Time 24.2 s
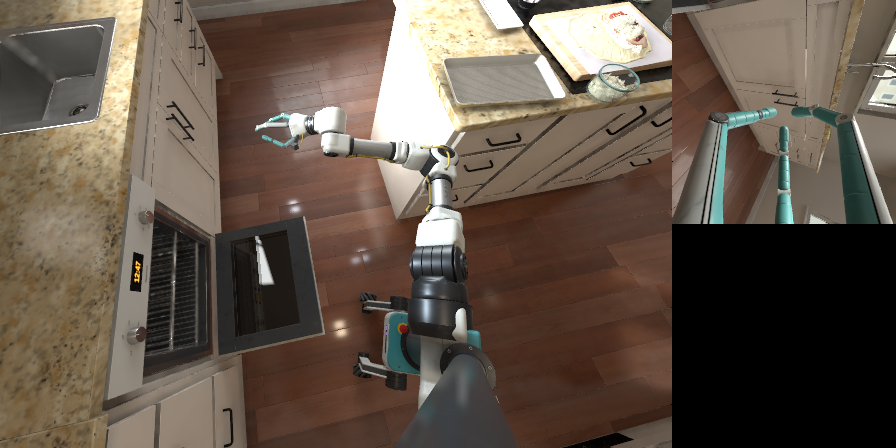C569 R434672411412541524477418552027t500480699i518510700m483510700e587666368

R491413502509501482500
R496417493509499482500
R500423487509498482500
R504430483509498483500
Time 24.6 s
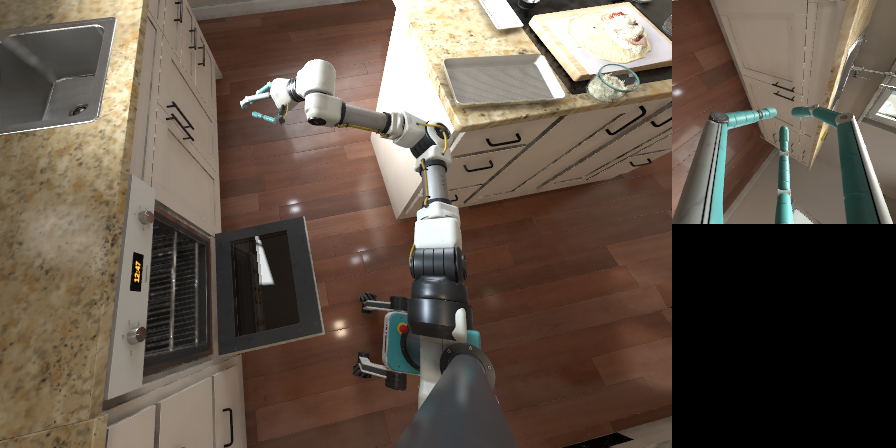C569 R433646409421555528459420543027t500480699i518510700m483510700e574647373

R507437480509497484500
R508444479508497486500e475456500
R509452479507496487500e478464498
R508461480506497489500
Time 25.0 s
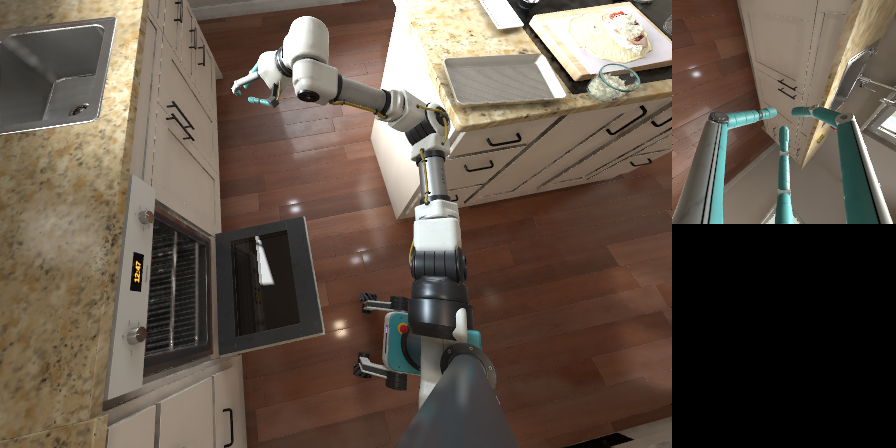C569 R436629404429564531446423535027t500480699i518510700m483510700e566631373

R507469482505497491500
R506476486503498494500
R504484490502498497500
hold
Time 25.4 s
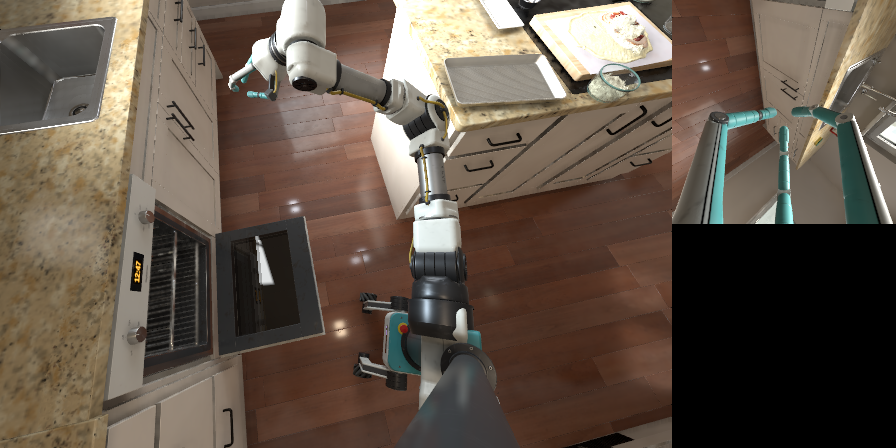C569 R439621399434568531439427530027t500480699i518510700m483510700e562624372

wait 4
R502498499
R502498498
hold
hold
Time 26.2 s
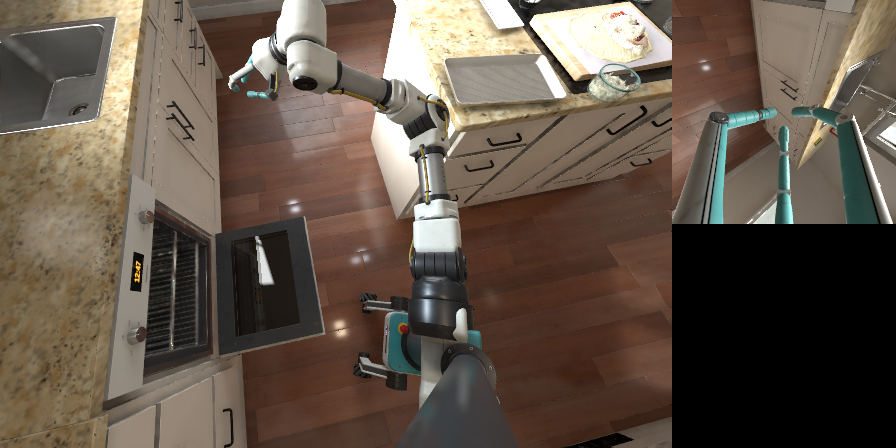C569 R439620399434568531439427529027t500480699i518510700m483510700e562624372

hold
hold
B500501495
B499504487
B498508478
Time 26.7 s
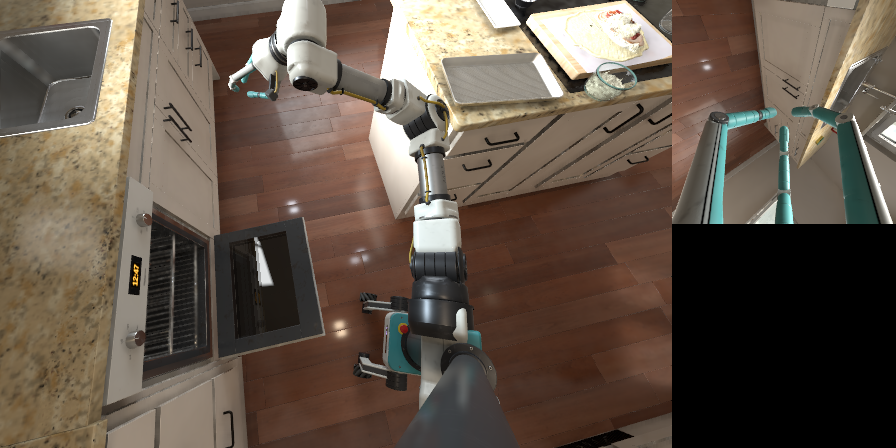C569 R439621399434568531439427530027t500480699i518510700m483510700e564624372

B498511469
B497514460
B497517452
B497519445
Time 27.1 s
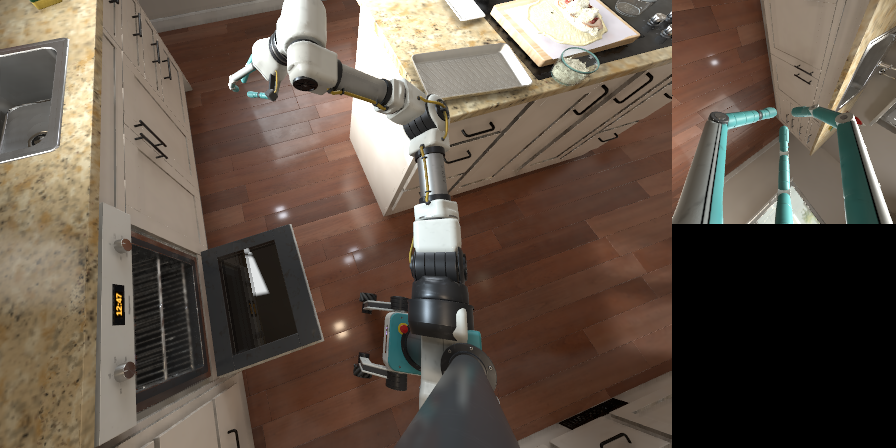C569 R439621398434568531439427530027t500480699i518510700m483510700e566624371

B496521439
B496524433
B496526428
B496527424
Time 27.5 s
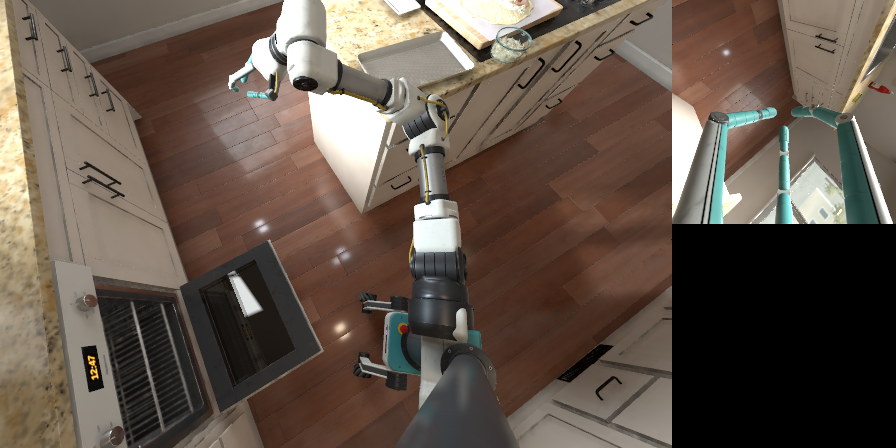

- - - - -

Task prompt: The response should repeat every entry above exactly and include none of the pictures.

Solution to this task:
Time 24.2 s
C569 R434672411412541524477418552027t500480699i518510700m483510700e587666368

R491413502509501482500
R496417493509499482500
R500423487509498482500
R504430483509498483500
Time 24.6 s
C569 R433646409421555528459420543027t500480699i518510700m483510700e574647373

R507437480509497484500
R508444479508497486500e475456500
R509452479507496487500e478464498
R508461480506497489500
Time 25.0 s
C569 R436629404429564531446423535027t500480699i518510700m483510700e566631373

R507469482505497491500
R506476486503498494500
R504484490502498497500
hold
Time 25.4 s
C569 R439621399434568531439427530027t500480699i518510700m483510700e562624372

wait 4
R502498499
R502498498
hold
hold
Time 26.2 s
C569 R439620399434568531439427529027t500480699i518510700m483510700e562624372

hold
hold
B500501495
B499504487
B498508478
Time 26.7 s
C569 R439621399434568531439427530027t500480699i518510700m483510700e564624372

B498511469
B497514460
B497517452
B497519445
Time 27.1 s
C569 R439621398434568531439427530027t500480699i518510700m483510700e566624371

B496521439
B496524433
B496526428
B496527424
Time 27.5 s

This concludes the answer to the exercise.